El tema inicial gira en torno a una mujer nacida en Ciudad de México el 12 de septiembre de 1947: Gabriela Brimmer*, mejor conocida como Gaby, hija de padres Austriacos llegados a nuestro país, huyendo de la persecución Nazi. Gabriela nace con una parálisis tetrapléjica grave de origen perinatal lo que provoca inmovilidad en su cuerpo, salvo en su pie izquierdo.

Gaby, a pesar de que, por el resto de su vida, permanecería en una silla de ruedas,  se esforzó cotidianamente con la ayuda de su nana Florencia Sánchez Morales, mujer analfabeta pero con una sensibilidad y empatía muy exquisitas, que llega de Santa María Maquixco Temascalapa Estado de México, a trabajar como sirvienta a la casa de los Brimmer tomando bajo su cuidado a la niña, creándose entre ellas una relación afectiva en la cual, Florencía ejerce una maternidad responsable para con Gaby,  con sus conocimientos rudimentarios y mucha paciencia va guiando a esa chiquilla convirtiéndose en la maestra de vida, madre sustituta y cómplice, tanto de las travesuras como en el desarrollo  y necesidades propias de una niña en crecimiento.

Gaby acudió, siempre acompañada por su nana a la única escuela donde los niños con discapacidades aprendían, de manera muy limitada, a leer y escribir; para ello, le adaptaron en la parte inferior de su silla de ruedas un cartel con el alfabeto que Gaby recorría, con el dedo gordo de su pie izquierdo para formar palabras para así poder expresar sus pensamientos y la nana Florencía era la voz que siempre acompañó a esa niña desde esas primeras enseñanzas hasta la universidad donde estudio tres semestres de sociología en la UNAM y tres semestres en la escuela de periodismo. Conoció a Elena Poniatowska quien le ayudó a editar su primer Libro titulado: GABY. Con Luis Mandoki cineasta en 1987 estrena su película biográfica. Fue fundadora de la Asociación para los derechos de personas con alteraciones motoras; ejerció el activismo pro personas con discapacidades para facilitarles la formación que a ella se le había dificultado.

Nuestro segundo personaje: Eufrosina Cruz nace en Santa María Quiegolani en la sierra zapoteca del estado de Oaxaca. Esta niña crece en medio de la pobreza tanto económica como sociocultural muy característica de los pueblos ignorados por los diferentes regímenes gubernamentales de nuestro País.

Sus padres: Domingo Cruz y Guadalupe Mendoza analfabetos y una hermana que se casa a los 12 años porque el uso y la costumbre de su pueblo así lo establecía. Eufrosina, niña soñadora e inspirada por la figura de su maestro Joaquín, también de origen zapoteco quien la indujo al estudio como base para transformar su realidad, creyó en ella y la impulso a continuar con sus estudios fuera de su comunidad.
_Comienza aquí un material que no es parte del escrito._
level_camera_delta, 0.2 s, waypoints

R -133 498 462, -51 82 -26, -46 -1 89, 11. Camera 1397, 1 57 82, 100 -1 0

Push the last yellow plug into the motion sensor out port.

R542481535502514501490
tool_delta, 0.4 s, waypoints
Abandona su pueblo ante la inminente posibilidad de que corriera la misma suerte de su hermana, la de ser entregada en matrimonio a tan temprana edad mostrando así, su primera rebeldía ante esa costumbre donde la voz y la capacidad de decisión personal de la mujer, sobre su propia vida y destino, estaba silenciada.

Así que sale de su pueblo a los 11 años acompañada de su padre hacia Salina Cruz Oaxaca empezando así, una nueva historia y con la meta de lograr lo que cada atardecer allá, en la montaña o en la casa de su maestro, en medio de libros y conversaciones motivacionales, nutrían su mente soñadora,

Los logros de Eufosina Cruz fueron antecedidos por las clásicas y amargas vicisitudes que todo aquel o aquella que intenta lo que vale la pena. A los 18 años aprendió a hablar en español; inicialmente quiso estudiar medicina en la Universidad del Estado de Oaxaca, ante las premuras económicas, se decide por Contaduría Pública obtiene la licenciatura y obtiene también la de Maestra en Ciencias Políticas en la UPAEP en la ciudad de Puebla.
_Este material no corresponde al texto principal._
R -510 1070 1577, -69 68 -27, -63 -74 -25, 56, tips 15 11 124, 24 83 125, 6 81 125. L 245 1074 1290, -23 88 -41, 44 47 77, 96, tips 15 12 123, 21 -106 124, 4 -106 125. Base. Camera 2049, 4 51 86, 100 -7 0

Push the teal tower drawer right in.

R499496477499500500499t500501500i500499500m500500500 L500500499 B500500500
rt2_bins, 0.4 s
Eufrosina retorna a Quiegolani, su pueblo natal, a cumplir lo que su maestro Joaquín le había enseñado: “mediante el estudio transforma tu realidad”. 

Transformar en su pueblo algo que ancestralmente se había cumplido puntualmente,  como lograr que las mujeres dejaran de ser sometidas, de que ellas abandonaran y se revelarán pacíficamente ante su estado de sumisión, de que alzaran la voz para expresar sus derechos como seres humanos, de que reclamaran su derecho a votar y ser votadas y de ejercer su poder de decisión era eliminar aspectos hasta entonces inamovibles  en el uso y la costumbre de la comunidad además, eso suponía romper estereotipos, sobre todo, los establecidos en las mentes conservadoras de las viejas generaciones tanto en edad como en mentalidad.

Sin cesar en su empeño por romper con esos vínculos trabaja y logra la mayoría de votos para ser declarada presidenta municipal de su pueblo Quiegolani, pero no la dejan ejercer en nombre “del uso y la costumbre”. Obtiene, más adelante, un escaño en el Congreso de Oaxaca, logró la Presidencia en el Congreso, consiguió modificar la Constitución de la entidad para dar fin a las injusticias, hasta entonces, sufridas por las mujeres.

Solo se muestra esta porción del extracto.